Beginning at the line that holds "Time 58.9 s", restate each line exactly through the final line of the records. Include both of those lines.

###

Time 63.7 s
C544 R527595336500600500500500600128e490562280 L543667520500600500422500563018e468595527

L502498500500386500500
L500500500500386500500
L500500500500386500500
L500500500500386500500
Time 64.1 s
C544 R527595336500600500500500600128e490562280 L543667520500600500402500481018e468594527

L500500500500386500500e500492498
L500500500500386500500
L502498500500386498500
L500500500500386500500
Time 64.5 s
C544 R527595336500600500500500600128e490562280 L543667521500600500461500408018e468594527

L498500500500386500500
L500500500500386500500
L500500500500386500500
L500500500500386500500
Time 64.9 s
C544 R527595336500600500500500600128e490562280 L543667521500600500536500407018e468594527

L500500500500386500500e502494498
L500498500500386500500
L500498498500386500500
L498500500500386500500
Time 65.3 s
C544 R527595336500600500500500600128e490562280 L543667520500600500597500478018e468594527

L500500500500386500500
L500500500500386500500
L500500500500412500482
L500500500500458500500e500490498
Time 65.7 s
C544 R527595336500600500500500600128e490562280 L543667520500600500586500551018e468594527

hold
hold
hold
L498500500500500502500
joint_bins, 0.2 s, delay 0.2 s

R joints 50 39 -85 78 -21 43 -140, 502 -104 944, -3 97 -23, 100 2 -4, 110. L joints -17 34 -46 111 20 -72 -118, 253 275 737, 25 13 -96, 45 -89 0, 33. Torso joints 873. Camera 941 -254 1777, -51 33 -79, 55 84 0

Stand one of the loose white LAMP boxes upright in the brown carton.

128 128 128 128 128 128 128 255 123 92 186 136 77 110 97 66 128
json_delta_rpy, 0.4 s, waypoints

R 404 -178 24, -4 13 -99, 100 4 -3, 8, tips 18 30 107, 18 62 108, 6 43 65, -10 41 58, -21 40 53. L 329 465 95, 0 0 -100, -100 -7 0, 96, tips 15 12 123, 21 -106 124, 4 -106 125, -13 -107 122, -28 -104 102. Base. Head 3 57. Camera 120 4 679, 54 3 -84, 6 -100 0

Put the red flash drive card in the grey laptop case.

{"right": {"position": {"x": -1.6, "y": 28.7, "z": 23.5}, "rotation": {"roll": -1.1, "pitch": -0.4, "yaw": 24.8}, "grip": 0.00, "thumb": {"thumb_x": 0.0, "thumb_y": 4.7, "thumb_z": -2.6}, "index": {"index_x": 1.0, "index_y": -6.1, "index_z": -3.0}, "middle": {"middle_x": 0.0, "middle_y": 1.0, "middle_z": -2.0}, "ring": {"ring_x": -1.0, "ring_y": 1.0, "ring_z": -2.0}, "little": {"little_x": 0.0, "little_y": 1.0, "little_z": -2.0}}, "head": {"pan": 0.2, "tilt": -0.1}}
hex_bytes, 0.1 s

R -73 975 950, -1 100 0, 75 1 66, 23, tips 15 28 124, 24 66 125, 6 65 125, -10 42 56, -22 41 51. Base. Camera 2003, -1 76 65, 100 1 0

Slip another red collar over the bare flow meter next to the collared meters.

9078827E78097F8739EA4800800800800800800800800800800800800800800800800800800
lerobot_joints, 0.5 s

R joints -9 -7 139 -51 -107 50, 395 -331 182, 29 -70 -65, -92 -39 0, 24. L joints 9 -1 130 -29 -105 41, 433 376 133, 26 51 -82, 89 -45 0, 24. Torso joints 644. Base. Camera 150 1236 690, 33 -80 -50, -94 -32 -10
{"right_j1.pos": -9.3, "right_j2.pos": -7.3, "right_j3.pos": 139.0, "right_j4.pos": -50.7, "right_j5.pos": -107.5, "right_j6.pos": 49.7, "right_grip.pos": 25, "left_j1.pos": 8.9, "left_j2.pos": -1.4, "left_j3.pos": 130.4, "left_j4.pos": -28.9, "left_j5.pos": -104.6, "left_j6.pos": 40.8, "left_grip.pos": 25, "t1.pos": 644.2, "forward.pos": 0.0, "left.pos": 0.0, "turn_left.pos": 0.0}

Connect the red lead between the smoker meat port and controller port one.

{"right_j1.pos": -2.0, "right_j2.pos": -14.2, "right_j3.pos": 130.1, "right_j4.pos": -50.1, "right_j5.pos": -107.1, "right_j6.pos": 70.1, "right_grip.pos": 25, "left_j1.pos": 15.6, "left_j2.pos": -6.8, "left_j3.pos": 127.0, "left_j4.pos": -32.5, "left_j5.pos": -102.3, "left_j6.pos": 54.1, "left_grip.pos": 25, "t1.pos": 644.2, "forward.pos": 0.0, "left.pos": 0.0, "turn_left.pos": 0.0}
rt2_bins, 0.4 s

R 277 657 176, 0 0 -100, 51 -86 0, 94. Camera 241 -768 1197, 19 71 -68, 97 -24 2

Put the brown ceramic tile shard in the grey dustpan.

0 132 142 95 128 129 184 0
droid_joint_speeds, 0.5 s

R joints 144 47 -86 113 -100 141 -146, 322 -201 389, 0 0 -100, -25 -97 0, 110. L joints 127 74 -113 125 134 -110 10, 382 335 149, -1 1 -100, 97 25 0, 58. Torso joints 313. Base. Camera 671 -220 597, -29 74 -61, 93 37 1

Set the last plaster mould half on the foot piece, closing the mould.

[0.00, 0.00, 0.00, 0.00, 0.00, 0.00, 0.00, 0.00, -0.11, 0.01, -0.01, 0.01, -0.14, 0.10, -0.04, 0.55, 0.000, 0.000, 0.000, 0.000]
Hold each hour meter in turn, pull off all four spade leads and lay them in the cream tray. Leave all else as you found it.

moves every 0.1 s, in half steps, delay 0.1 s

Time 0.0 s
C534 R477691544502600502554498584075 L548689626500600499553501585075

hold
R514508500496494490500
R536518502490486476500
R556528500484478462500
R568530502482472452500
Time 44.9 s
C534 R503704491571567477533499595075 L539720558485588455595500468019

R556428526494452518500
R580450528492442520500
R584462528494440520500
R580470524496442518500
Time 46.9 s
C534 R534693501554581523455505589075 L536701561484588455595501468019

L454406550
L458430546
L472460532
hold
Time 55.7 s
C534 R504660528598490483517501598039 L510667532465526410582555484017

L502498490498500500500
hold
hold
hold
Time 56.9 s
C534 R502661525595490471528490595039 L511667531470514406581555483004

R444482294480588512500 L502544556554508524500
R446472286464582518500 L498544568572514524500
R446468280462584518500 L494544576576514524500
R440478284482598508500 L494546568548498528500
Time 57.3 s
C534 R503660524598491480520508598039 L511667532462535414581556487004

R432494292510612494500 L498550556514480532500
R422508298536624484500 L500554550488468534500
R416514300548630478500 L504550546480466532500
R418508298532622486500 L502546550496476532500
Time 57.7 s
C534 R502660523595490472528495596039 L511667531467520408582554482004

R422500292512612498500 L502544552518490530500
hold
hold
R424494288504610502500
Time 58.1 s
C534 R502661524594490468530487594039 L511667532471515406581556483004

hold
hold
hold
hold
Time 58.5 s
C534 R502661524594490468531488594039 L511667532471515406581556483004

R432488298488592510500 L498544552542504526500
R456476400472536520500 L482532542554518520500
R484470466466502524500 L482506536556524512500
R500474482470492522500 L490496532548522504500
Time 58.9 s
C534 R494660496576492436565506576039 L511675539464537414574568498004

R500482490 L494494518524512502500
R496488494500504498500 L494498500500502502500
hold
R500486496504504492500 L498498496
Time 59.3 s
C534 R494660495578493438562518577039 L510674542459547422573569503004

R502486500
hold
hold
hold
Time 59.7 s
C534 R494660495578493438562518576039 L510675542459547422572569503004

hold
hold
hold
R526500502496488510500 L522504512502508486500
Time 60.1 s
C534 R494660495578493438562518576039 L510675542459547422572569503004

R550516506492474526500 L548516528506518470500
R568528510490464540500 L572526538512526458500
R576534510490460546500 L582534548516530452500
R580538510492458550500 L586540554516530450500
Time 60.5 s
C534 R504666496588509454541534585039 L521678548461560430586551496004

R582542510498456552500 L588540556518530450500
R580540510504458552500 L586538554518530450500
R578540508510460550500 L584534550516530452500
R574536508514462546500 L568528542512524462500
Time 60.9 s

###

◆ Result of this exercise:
Time 58.9 s
C534 R494660496576492436565506576039 L511675539464537414574568498004

R500482490 L494494518524512502500
R496488494500504498500 L494498500500502502500
hold
R500486496504504492500 L498498496
Time 59.3 s
C534 R494660495578493438562518577039 L510674542459547422573569503004

R502486500
hold
hold
hold
Time 59.7 s
C534 R494660495578493438562518576039 L510675542459547422572569503004

hold
hold
hold
R526500502496488510500 L522504512502508486500
Time 60.1 s
C534 R494660495578493438562518576039 L510675542459547422572569503004

R550516506492474526500 L548516528506518470500
R568528510490464540500 L572526538512526458500
R576534510490460546500 L582534548516530452500
R580538510492458550500 L586540554516530450500
Time 60.5 s
C534 R504666496588509454541534585039 L521678548461560430586551496004

R582542510498456552500 L588540556518530450500
R580540510504458552500 L586538554518530450500
R578540508510460550500 L584534550516530452500
R574536508514462546500 L568528542512524462500
Time 60.9 s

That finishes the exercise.